VMs and disk space I understand completely, having machines on-prem is too much of an hassle and the price isn't that bad. But for stuff like this, managed services, databases especially, you're just getting scammed.

Looking at change descriptions, looks like underlying changes were made to get to this like now using GO client library. I would expect a more stable product, and better performance which looks like the performance benchmarks located under docs has been updated as well. Happy to finally see Google standing behind this, and the official CSI driver is really cool to see.

Heh, my old laptop has a git clone of this from September 1st 2016.

yes

> export GCSFUSE_REPO=gcsfuse-`lsb_release -c -s`

How do Googlers access Google Drive from their Linux workstations? Do they have an internal GDrive client?

Unfortunately it's common to have a policy in place disallowing 3rd-party app api access to drive storage. This prevents apps like rclone from working, but the drive client works because it isn't 3rd-party.

GCS is not Drive, it's Google's equivalent of S3.

https://github.com/astrada/google-drive-ocamlfuse is one option

Use rclone.

JuiceFS is mostly POSIX compatible, but there are important caveats such as no extended ACL, copying files changes their mtime (impacts backup tools), it offers "close-to-open" consistency (dangerous for log appenders), etc.

Choosing an appropriate solution in this space still depends on what you need to do with the storage, and a few other options are MooseFS (https://github.com/moosefs/moosefs) SeaweedFS (https://github.com/seaweedfs/seaweedfs) Curve (https://github.com/opencurve/curve) GeeseFS (https://github.com/yandex-cloud/geesefs)

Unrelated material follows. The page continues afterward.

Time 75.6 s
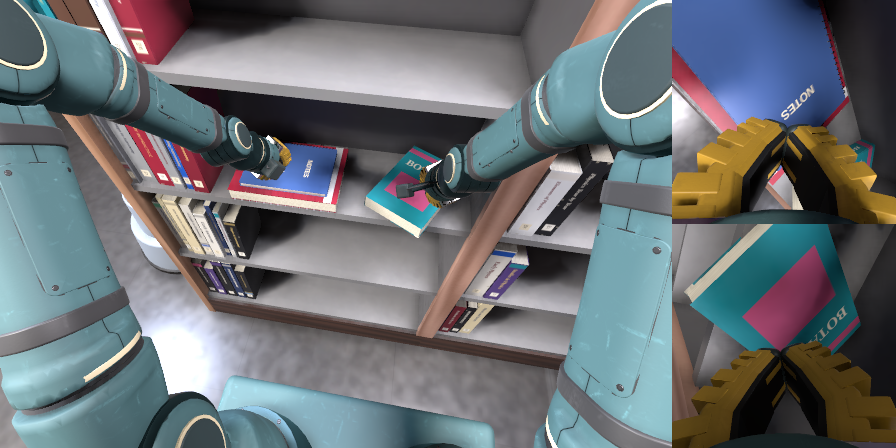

One challenge with writes in the middle is that it changes the file hash. Cloud services typically expose the object hash, so changing any bit of a 1TB file would require a costly read of the whole object to compute the new hash.

You could spilt the file into smaller chunks and reassemble at the application layer. That way you limit the cost of changing any byte to the chunk size.

That could also support inserting or removing a byte. You'd have a new chunk of DEFUALT_CHUNK_SIZE+1 (or -1). Split and merge chunks when they get too large or small.

Of course at some point if you are using a file metaphor you want a real file system.

pretty standard limitation of object storage services iirc

This works, there is nothing stopping it, but just like all cloud object storage it will trigger a complete re-write of the object when saved.

Using FUSE doesn't cost you anything extra, but it doesn't make the underlying storage free.